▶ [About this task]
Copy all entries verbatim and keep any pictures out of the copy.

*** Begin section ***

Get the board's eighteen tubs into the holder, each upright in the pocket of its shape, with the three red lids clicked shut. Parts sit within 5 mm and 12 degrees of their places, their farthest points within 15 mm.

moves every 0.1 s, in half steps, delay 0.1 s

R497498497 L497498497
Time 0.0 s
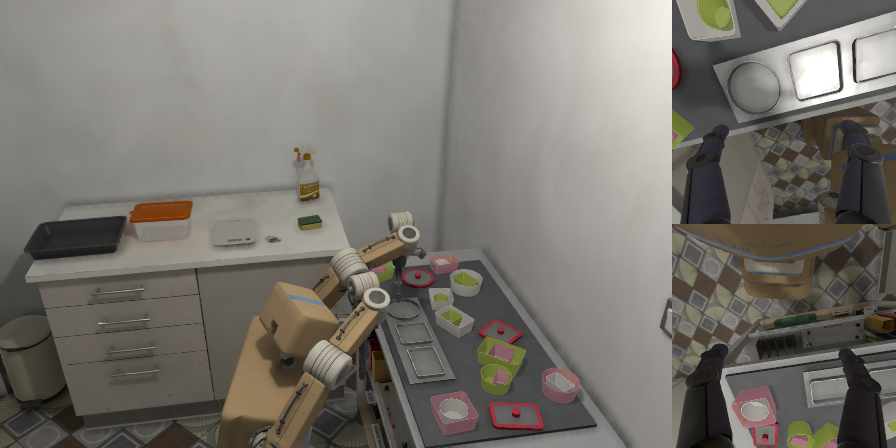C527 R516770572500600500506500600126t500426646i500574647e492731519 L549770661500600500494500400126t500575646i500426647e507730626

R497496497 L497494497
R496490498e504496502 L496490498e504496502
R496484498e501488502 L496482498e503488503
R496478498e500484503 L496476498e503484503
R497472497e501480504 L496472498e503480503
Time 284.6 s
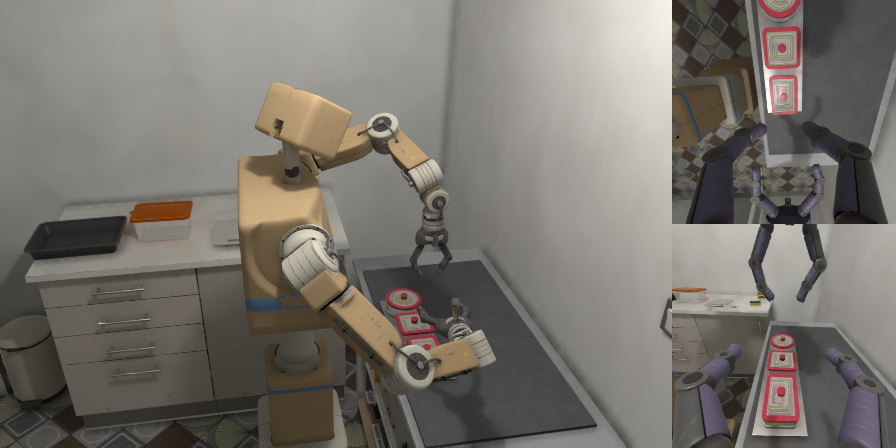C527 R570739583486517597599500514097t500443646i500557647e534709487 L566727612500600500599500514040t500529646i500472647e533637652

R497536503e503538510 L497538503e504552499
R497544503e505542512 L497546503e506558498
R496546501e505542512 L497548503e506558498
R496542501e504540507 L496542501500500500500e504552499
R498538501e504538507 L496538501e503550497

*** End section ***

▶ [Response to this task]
Get the board's eighteen tubs into the holder, each upright in the pocket of its shape, with the three red lids clicked shut. Parts sit within 5 mm and 12 degrees of their places, their farthest points within 15 mm.

moves every 0.1 s, in half steps, delay 0.1 s

R497498497 L497498497
Time 0.0 s
C527 R516770572500600500506500600126t500426646i500574647e492731519 L549770661500600500494500400126t500575646i500426647e507730626

R497496497 L497494497
R496490498e504496502 L496490498e504496502
R496484498e501488502 L496482498e503488503
R496478498e500484503 L496476498e503484503
R497472497e501480504 L496472498e503480503
Time 284.6 s
C527 R570739583486517597599500514097t500443646i500557647e534709487 L566727612500600500599500514040t500529646i500472647e533637652

R497536503e503538510 L497538503e504552499
R497544503e505542512 L497546503e506558498
R496546501e505542512 L497548503e506558498
R496542501e504540507 L496542501500500500500e504552499
R498538501e504538507 L496538501e503550497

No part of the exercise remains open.